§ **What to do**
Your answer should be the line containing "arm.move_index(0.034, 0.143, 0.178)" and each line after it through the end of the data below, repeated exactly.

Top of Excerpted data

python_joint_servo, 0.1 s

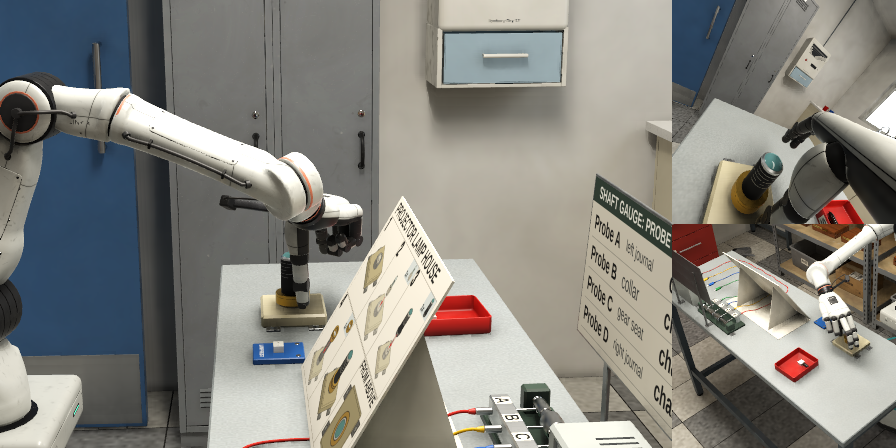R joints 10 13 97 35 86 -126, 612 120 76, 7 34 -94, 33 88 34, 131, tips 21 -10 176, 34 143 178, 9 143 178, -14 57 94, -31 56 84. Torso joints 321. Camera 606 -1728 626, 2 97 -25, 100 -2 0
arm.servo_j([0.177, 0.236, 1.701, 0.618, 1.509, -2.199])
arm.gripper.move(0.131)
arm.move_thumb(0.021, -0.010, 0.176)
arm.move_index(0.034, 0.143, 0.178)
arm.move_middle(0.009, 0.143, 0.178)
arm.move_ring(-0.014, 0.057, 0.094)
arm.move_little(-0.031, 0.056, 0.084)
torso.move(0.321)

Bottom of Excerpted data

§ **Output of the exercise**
arm.move_index(0.034, 0.143, 0.178)
arm.move_middle(0.009, 0.143, 0.178)
arm.move_ring(-0.014, 0.057, 0.094)
arm.move_little(-0.031, 0.056, 0.084)
torso.move(0.321)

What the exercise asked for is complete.